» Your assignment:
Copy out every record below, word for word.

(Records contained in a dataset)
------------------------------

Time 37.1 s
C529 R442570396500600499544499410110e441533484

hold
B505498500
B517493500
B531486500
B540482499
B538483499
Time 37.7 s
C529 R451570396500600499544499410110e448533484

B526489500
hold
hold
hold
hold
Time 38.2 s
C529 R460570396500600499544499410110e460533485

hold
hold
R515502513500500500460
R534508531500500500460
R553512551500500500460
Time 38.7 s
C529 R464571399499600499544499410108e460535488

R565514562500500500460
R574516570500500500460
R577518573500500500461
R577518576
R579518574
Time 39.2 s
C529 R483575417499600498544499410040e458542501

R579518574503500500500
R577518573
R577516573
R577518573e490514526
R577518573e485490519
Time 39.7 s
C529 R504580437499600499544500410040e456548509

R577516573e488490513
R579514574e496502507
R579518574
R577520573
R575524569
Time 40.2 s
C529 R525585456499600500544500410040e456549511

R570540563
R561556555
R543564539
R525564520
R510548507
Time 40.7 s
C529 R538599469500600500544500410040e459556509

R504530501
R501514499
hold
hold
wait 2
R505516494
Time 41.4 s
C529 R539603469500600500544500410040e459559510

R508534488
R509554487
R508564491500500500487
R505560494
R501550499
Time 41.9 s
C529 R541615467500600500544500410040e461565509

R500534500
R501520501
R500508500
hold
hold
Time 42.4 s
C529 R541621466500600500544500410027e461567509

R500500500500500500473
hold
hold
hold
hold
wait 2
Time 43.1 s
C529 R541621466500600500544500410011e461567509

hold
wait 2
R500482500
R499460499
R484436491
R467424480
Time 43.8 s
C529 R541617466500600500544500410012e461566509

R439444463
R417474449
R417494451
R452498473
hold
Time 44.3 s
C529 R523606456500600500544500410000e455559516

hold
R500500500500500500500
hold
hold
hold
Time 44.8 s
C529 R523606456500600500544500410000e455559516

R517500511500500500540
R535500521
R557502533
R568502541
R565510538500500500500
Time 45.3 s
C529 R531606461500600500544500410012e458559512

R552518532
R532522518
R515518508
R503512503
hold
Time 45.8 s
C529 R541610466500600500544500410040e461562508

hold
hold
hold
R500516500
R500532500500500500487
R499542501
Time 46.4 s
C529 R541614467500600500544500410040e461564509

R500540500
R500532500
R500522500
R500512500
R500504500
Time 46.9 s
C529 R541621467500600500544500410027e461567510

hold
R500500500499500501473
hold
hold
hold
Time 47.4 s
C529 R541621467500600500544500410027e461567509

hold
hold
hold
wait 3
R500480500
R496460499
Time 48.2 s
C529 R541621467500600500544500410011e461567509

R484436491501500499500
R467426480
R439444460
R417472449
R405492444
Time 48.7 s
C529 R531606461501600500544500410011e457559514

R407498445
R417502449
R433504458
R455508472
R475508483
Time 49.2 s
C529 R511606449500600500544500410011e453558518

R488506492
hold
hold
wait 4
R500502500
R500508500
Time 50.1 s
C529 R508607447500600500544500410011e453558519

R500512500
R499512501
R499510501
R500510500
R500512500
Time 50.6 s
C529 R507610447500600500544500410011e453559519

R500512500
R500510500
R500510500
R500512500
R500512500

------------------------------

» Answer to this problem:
Time 37.1 s
C529 R442570396500600499544499410110e441533484

hold
B505498500
B517493500
B531486500
B540482499
B538483499
Time 37.7 s
C529 R451570396500600499544499410110e448533484

B526489500
hold
hold
hold
hold
Time 38.2 s
C529 R460570396500600499544499410110e460533485

hold
hold
R515502513500500500460
R534508531500500500460
R553512551500500500460
Time 38.7 s
C529 R464571399499600499544499410108e460535488

R565514562500500500460
R574516570500500500460
R577518573500500500461
R577518576
R579518574
Time 39.2 s
C529 R483575417499600498544499410040e458542501

R579518574503500500500
R577518573
R577516573
R577518573e490514526
R577518573e485490519
Time 39.7 s
C529 R504580437499600499544500410040e456548509

R577516573e488490513
R579514574e496502507
R579518574
R577520573
R575524569
Time 40.2 s
C529 R525585456499600500544500410040e456549511

R570540563
R561556555
R543564539
R525564520
R510548507
Time 40.7 s
C529 R538599469500600500544500410040e459556509

R504530501
R501514499
hold
hold
wait 2
R505516494
Time 41.4 s
C529 R539603469500600500544500410040e459559510

R508534488
R509554487
R508564491500500500487
R505560494
R501550499
Time 41.9 s
C529 R541615467500600500544500410040e461565509

R500534500
R501520501
R500508500
hold
hold
Time 42.4 s
C529 R541621466500600500544500410027e461567509

R500500500500500500473
hold
hold
hold
hold
wait 2
Time 43.1 s
C529 R541621466500600500544500410011e461567509

hold
wait 2
R500482500
R499460499
R484436491
R467424480
Time 43.8 s
C529 R541617466500600500544500410012e461566509

R439444463
R417474449
R417494451
R452498473
hold
Time 44.3 s
C529 R523606456500600500544500410000e455559516

hold
R500500500500500500500
hold
hold
hold
Time 44.8 s
C529 R523606456500600500544500410000e455559516

R517500511500500500540
R535500521
R557502533
R568502541
R565510538500500500500
Time 45.3 s
C529 R531606461500600500544500410012e458559512

R552518532
R532522518
R515518508
R503512503
hold
Time 45.8 s
C529 R541610466500600500544500410040e461562508

hold
hold
hold
R500516500
R500532500500500500487
R499542501
Time 46.4 s
C529 R541614467500600500544500410040e461564509

R500540500
R500532500
R500522500
R500512500
R500504500
Time 46.9 s
C529 R541621467500600500544500410027e461567510

hold
R500500500499500501473
hold
hold
hold
Time 47.4 s
C529 R541621467500600500544500410027e461567509

hold
hold
hold
wait 3
R500480500
R496460499
Time 48.2 s
C529 R541621467500600500544500410011e461567509

R484436491501500499500
R467426480
R439444460
R417472449
R405492444
Time 48.7 s
C529 R531606461501600500544500410011e457559514

R407498445
R417502449
R433504458
R455508472
R475508483
Time 49.2 s
C529 R511606449500600500544500410011e453558518

R488506492
hold
hold
wait 4
R500502500
R500508500
Time 50.1 s
C529 R508607447500600500544500410011e453558519

R500512500
R499512501
R499510501
R500510500
R500512500
Time 50.6 s
C529 R507610447500600500544500410011e453559519

R500512500
R500510500
R500510500
R500512500
R500512500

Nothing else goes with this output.